Two Easters ago, we went on an impromptu camping trip that was so magical and life-infusing that we dubbed it a new family tradition and went back the next year. This Easter, we decided to expand our horizons a bit and head north to Lake Como from whence not even a rainy forecast could deter us. What did deter us, however, was our car, which fainted rather suddenly in the middle of a roundabout mere hours before our scheduled departure. It was Friday evening; the holiday weekend had already begun. No mechanic shop would be open until Tuesday, and even that was doubtful as traditional Italian Easter feasts require several days of recovery. Como would have to wait.

Just in case you ever find yourself in this situation, I’ve put together a handy guide gleaned from our experience –  What to do when your car breaks down in Italy negating your anticipated Easter camping trip:

Set up the tent on your balcony, avoiding eye contact with the neighbors. Stock it with My Little Ponies. When your preschoolers ask if they can sleep out there by themselves in the rain, shrug and answer, “Eh, why not?”

Balcony camping

Ride the bus downtown to chase pigeons. Purchase giant parmesan pretzels from an Austrian entrepreneur. Chase pigeons with giant parmesan pretzels. Sample every single shade flavor of lip gloss at The Body Shop. Invent the extremely safe and socially acceptable sport of escalator racing.

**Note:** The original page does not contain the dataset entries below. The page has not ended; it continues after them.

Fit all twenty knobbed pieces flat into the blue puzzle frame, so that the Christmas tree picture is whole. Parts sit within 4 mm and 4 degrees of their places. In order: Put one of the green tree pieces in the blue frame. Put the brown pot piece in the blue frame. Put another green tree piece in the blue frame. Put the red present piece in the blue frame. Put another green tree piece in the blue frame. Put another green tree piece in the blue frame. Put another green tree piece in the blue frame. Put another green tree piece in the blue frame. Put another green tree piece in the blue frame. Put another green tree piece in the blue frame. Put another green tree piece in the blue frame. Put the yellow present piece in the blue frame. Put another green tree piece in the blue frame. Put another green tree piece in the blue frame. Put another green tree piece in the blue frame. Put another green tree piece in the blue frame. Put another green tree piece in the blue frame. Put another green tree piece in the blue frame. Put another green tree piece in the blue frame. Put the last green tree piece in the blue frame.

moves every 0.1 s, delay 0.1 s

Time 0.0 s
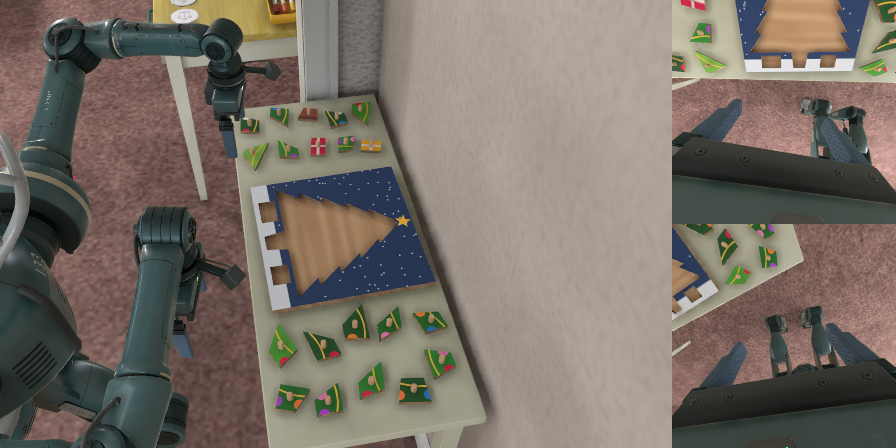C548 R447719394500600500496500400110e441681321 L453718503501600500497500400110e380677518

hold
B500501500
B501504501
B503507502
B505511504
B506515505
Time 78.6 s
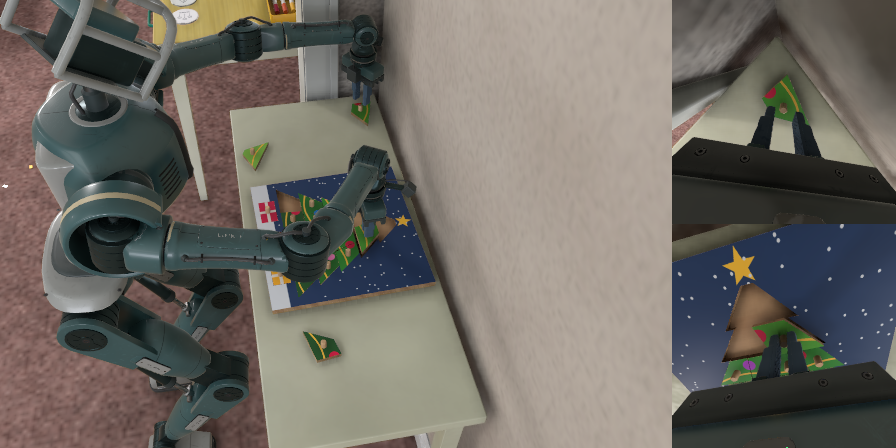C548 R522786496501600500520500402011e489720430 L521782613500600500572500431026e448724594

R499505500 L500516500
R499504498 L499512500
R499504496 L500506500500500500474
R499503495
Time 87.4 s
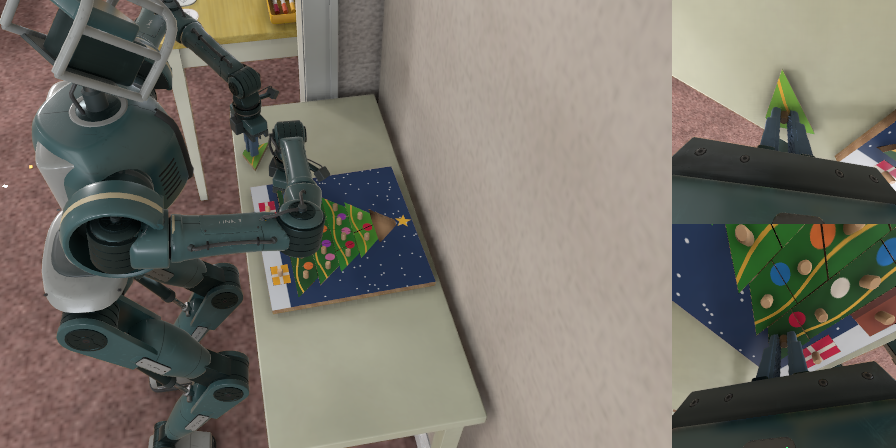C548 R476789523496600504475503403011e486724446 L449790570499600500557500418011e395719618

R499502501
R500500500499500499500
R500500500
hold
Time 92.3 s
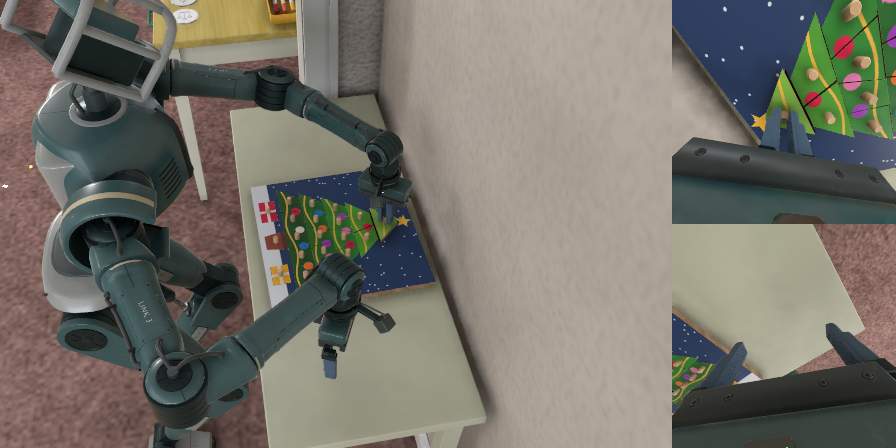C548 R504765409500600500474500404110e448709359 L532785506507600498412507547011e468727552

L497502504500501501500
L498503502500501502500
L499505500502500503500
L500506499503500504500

After a lipgloss sampling at the Body Shop

Have a pizza picnic on the floor. Have a strawberry picnic on the floor. Have a banana split picnic, not on the floor. Discover that your children do not like banana splits (“My ice cream and bananas are touching!”) and ease their distress by eating the rest for them.

Pizza picnic!

Hurl football-sized chocolate eggs at your unsuspecting spouse and complete a nutritious breakfast with the fragments. Host an Easter egg hunt in the backyard so as to have enough candy on hand for a nutritious supper as well. If running out of chocolate, dine on green eggs and ham—just so long as eggs are somewhere on the menu.

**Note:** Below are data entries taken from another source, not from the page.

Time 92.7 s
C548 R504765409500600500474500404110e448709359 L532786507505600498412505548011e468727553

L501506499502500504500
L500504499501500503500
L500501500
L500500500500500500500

I do not like them, Sam I Am

Sleep in until noon, build nerdy Lego contraptions, watch music videos and talent shows and hilariously awful infomercials, impersonate cows, play a very pink version of kickball, and if you hit a lull, go with the failproof Granny Pants Dance.

Granny pants - 1

There you go. Sanity has been restored, my blog is marginally more  up to date, and a new wisdom-packed vacation guide is out in the world. And who knows? One of us might even get a new Easter tradition out of it.